Here is the bare-bash version:

#!/bin/bash
#    -v                    print the name of each file converted on stdout
#    -e extension    add the supplied extension to each new file created
#    -d dirname     put the converted files in the given directory (which must already exist)

set -eu
set -o pipefail

OPTDONE=0
VERBOSE=0
OUTDIR="."
EXTENSION=""
USAGE="usage: lcbunch [-v] [-e extension] [-d directory] files"

while test $OPTDONE -eq 0 -a $# -ge 1            # options processing is done in this loop
do
    case $1 in
       -v)
           # echo "setting VERBOSE"
           VERBOSE=1
           shift    # for the -v
           ;;
       -e)
           EXTENSION=$2
           # echo "setting EXTENSION to $EXTENSION"
           shift    # for the -e
           shift    # for the option value following -e
           ;;
       -d)
           OUTDIR=$2
           shift    # for the -d
           shift    # for the option value following -d
           ;;
       *)
           OPTDONE=1
           ;;
    esac
done

if test -n "$EXTENSION"
then
    EXTENSION='.'$EXTENSION        # add the dot
fi

# check if EXTENSION or OUTDIR was supplied
if test -z "$EXTENSION" -a "$OUTDIR" == "."    # neither changed
then
    echo "Must supply -e or -d"
    echo $USAGE
    exit 2
fi

# At this point, $* just consists of files to be converted
while test $# -gt 0
do
    INFILE=$1
    if test -f $INFILE                # make sure it's a regular file
    then
        OUTFILE=$OUTDIR/${INFILE}${EXTENSION}    # curly braces to avoid running into one another
        if test $VERBOSE -eq 1; then echo "converting $INFILE" to $OUTFILE; fi
        lcasecopy $INFILE > $OUTFILE        # copy this file
    fi
    shift                    # next file
done

The first while loop does the options processing.
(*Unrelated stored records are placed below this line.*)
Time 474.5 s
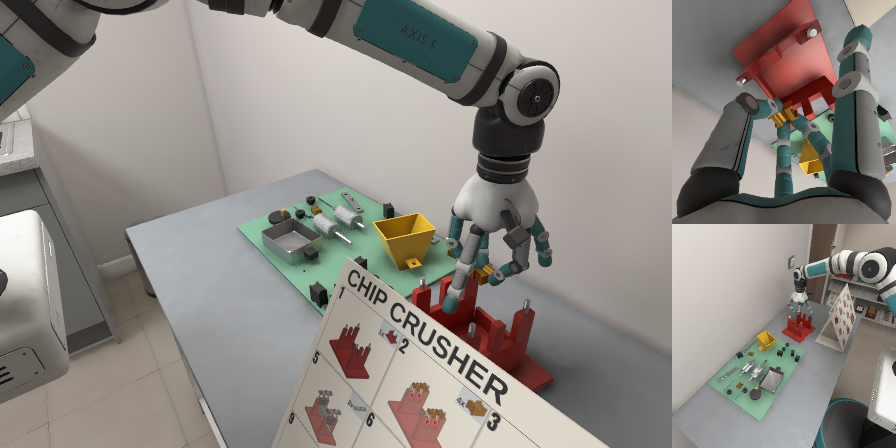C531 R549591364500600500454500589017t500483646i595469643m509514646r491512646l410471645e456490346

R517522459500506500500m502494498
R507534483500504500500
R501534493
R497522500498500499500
We work through the $* string of all arguments (with shift), after setting shell variables for all the option defalts (VERBOSE, EXTENSION and OUTDIR). If the first argument is -v, we set VERBOSE, and shift. Now $1 is the next argument, and we go around the while loop again.

Likewise, if the first argument is -e, we set EXTENSION to $2. We then shift twice, to pop both those values off of $*. Similarly for -d.
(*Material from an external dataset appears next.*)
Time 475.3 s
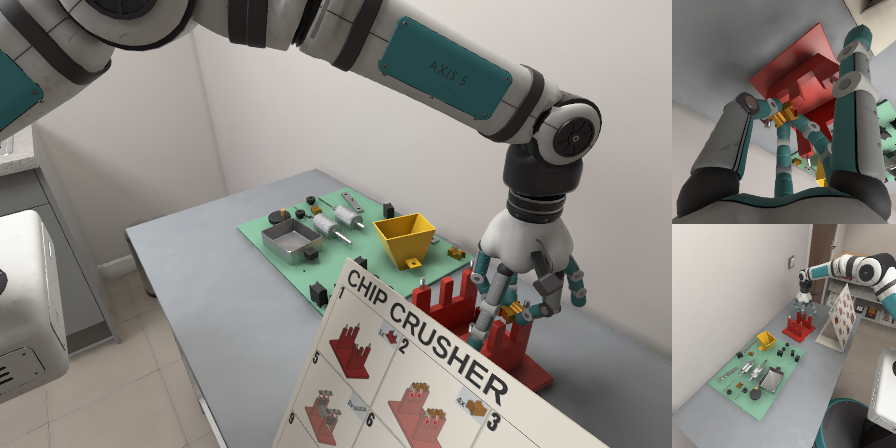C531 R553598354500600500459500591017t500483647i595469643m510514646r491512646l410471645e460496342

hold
As long as we have options, either -v alone or an -e or a -d with something following, we keep going. Each time we start the while loop, if there are any more options then $1 must be -v, -e or -d. When we are done with the options, and get to the files, the case *) matches, and we set OPTDONE=1. This leads to our exiting from the loop, and moving on to the file-processing section.
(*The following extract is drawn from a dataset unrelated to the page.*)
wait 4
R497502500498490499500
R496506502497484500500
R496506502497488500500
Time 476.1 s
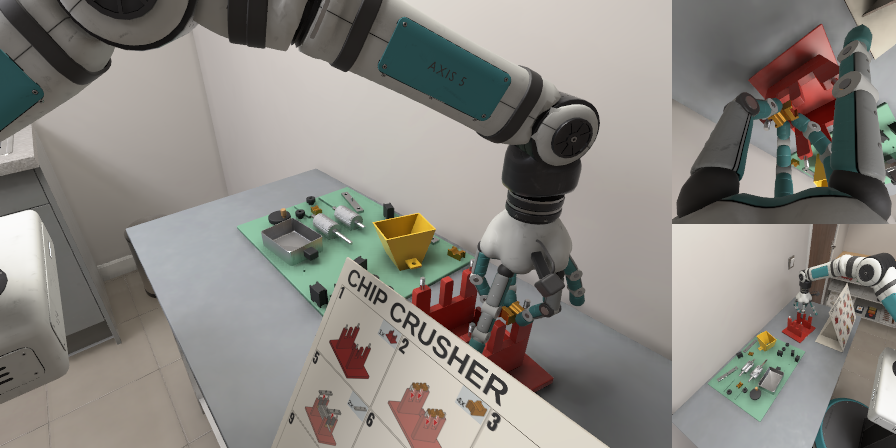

After the while loop, we add a "." to EXTENSION, if necessary, and check that either EXTENSION or OUTDIR is different (otherwise we'll be writing files in place, which is bad).

At this point we've popped all the options from $*, and all that's left is the files to convert. We handle them one at a time, shifting after each one. We're done when the argument count, $#, reaches zero.

Note that we redirect the stdout of lcasecopy into the filename $OUTFILE

The getopts version

The only thing that changes is the first loop. It is now

while getopts "ve:d:" opt
do
    case $opt in
       v)
           echo "setting VERBOSE"
           VERBOSE=1
           ;;
       e)
           EXTENSION=$OPTARG            # OPTARG is set by getopts
           echo "setting EXTENSION to $EXTENSION"
           ;;
       d)
           OUTDIR=$OPTARG
           ;;
       *)
           echo $USAGE
           exit 1
           ;;
    esac
done

shift $(($OPTIND-1))

getopts is built into bash. The first string is the list of option letters, and whether something must follow them. "ve:d:" means that the options are -v, -e and -d, and the latter two have an argument following them (as indicated by the colon). The opt is a shell variable name of our choosing.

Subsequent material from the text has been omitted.